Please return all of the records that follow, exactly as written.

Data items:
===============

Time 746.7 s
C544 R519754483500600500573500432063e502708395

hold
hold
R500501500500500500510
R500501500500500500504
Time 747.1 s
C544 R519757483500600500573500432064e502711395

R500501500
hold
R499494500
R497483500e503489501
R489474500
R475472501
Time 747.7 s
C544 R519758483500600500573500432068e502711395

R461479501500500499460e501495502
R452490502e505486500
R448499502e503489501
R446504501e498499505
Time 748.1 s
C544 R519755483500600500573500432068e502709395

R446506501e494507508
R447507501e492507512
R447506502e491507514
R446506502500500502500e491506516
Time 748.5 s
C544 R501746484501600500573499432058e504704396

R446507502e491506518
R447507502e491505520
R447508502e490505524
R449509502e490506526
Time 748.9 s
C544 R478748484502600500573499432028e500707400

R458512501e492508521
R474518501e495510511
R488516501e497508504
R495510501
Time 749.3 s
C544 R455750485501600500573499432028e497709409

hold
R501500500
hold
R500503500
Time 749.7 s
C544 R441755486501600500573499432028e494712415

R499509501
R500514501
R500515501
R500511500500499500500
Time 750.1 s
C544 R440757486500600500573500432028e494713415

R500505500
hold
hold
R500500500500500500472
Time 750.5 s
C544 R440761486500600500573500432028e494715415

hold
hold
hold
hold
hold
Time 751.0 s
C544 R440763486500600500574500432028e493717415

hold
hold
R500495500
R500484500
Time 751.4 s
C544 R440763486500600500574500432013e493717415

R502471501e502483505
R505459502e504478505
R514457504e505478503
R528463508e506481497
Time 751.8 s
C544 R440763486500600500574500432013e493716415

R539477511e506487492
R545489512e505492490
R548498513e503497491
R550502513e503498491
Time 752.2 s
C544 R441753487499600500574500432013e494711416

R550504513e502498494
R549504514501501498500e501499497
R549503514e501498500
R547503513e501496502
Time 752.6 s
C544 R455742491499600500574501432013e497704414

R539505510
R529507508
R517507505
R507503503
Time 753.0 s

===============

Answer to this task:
Time 746.7 s
C544 R519754483500600500573500432063e502708395

hold
hold
R500501500500500500510
R500501500500500500504
Time 747.1 s
C544 R519757483500600500573500432064e502711395

R500501500
hold
R499494500
R497483500e503489501
R489474500
R475472501
Time 747.7 s
C544 R519758483500600500573500432068e502711395

R461479501500500499460e501495502
R452490502e505486500
R448499502e503489501
R446504501e498499505
Time 748.1 s
C544 R519755483500600500573500432068e502709395

R446506501e494507508
R447507501e492507512
R447506502e491507514
R446506502500500502500e491506516
Time 748.5 s
C544 R501746484501600500573499432058e504704396

R446507502e491506518
R447507502e491505520
R447508502e490505524
R449509502e490506526
Time 748.9 s
C544 R478748484502600500573499432028e500707400

R458512501e492508521
R474518501e495510511
R488516501e497508504
R495510501
Time 749.3 s
C544 R455750485501600500573499432028e497709409

hold
R501500500
hold
R500503500
Time 749.7 s
C544 R441755486501600500573499432028e494712415

R499509501
R500514501
R500515501
R500511500500499500500
Time 750.1 s
C544 R440757486500600500573500432028e494713415

R500505500
hold
hold
R500500500500500500472
Time 750.5 s
C544 R440761486500600500573500432028e494715415

hold
hold
hold
hold
hold
Time 751.0 s
C544 R440763486500600500574500432028e493717415

hold
hold
R500495500
R500484500
Time 751.4 s
C544 R440763486500600500574500432013e493717415

R502471501e502483505
R505459502e504478505
R514457504e505478503
R528463508e506481497
Time 751.8 s
C544 R440763486500600500574500432013e493716415

R539477511e506487492
R545489512e505492490
R548498513e503497491
R550502513e503498491
Time 752.2 s
C544 R441753487499600500574500432013e494711416

R550504513e502498494
R549504514501501498500e501499497
R549503514e501498500
R547503513e501496502
Time 752.6 s
C544 R455742491499600500574501432013e497704414

R539505510
R529507508
R517507505
R507503503
Time 753.0 s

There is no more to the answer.